BQE alternative proposal by Marc Wouters

A city highway alternative for Brooklyn

When transportation engineers make problematic city highway proposals, CNU members sometimes offer alternative design solutions that broaden the conversation—and that's the case with the BQE in Brooklyn.

It was not Jane Jacobs who first successfully fought the powerful Robert Moses on a highway proposal that would have torn a neighborhood apart. It was the citizens of Brooklyn Heights, across from Lower Manhattan.

A citizen-led campaign scuttled Moses’s 1950s plan to build the Brooklyn-Queens Expressway (BQE) through neighborhood streets. Instead, the highway was cantilevered on two levels below what eventually became one of New York’s favorite attractions, the Brooklyn Heights Promenade. 

Now, more than 60 years later, BQE desperately needs repair. The city has proposed to build a temporary highway on top of the Promenade—effectively obliterating this attraction for many years while the BQE is rebuilt. A six-lane highway would be pushed right up against valuable residential buildings. Businesses that depend on the Promenade would be gone. Neighborhood amenities, like playgrounds and a swimming pool, would also be impacted. At the very least, the city is facing an expensive and protracted legal battle from now-wealthy citizens of Brooklyn Heights over this idea. 

The highway carries 153,000 vehicles per day, including a lot of freight trucks—so eliminating the highway seems unlikely. Brooklyn Heights-based Marc Wouters, a CNU-New York board member and longtime new urbanist urban planner who is trained as an architect, has offered an idea that would save Promenade businesses and cause far less injury to the neighborhood (see rendering at top). 

Marc Wouters at the Brooklyn Heights Promenade with the BQE below. Cropped from The Brooklyn Eagle photo by Mary Frost.

According to The Brooklyn Eagle:

Wouters confronted the BQE problem more than a year ago, when he started looking into ways to make better pedestrian connections across the interstate to the Promenade, Atlantic Avenue, Old Fulton Street or Brooklyn Bridge Park.

“In most cities that I’ve worked in, there is a major highway that serves as an important truck route that also divides neighborhoods,” Wouters said. “And one of the toughest problems in transportation to solve is how to connect the neighborhoods on both sides of the highway, but yet maintain those transportation needs.”

After the city announced its plan to replace the Promenade with the bypass, Brooklyn Heights Association began working with Wouters and other experts to develop a better solution.

Wouters, working pro-bono, notes that there is a “sliver of land” between the Promenade and the Brooklyn Bridge Park that could fit a stacked, temporary, elevated highway. “Our drawings show the bypass could fit in this area with very little interruption to [Brooklyn Bridge Park],” he says.

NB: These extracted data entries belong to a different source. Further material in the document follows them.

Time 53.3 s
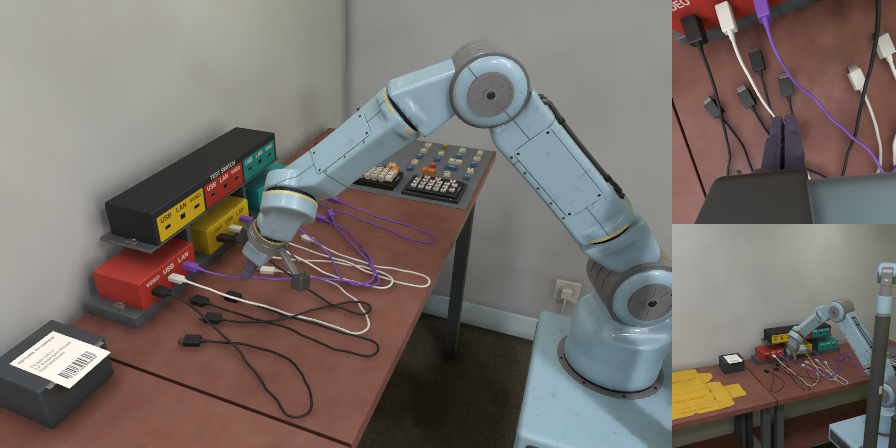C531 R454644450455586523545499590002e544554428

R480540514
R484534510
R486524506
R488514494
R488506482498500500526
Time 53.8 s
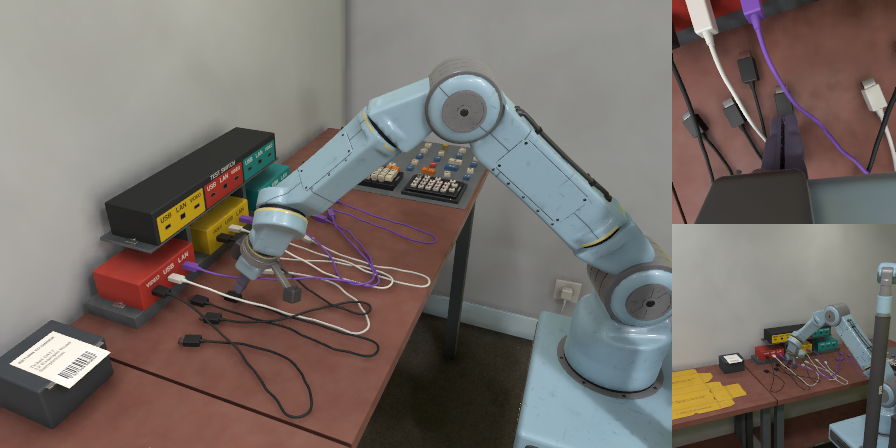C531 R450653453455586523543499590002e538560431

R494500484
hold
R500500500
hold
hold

In an email, Wouters explained to Public Square:

"Like everyone else in CNU, I’m typically advocating for elevated highways to come down and that we look to innovative traffic management to create something better.  The particular circumstances of the BQE are really challenging. It does have some important functions for the regional economy. My solution prevents damage to important historic landmarks and stops a temporary highway from being constructed within footsteps of people’s bedrooms. My solution is hardly perfect, so I’m also working on a long-term plan that is much more context friendly. I’ve only published a brief portion of the work."

Wouters has submitted the idea to the city DOT for review. He hasn’t heard back for several months, but he has put the idea forward for public consideration. Who knows whether Wouters’s idea with be ultimately implemented, but at least residents and city officials can evaluate an alternative to the current plan.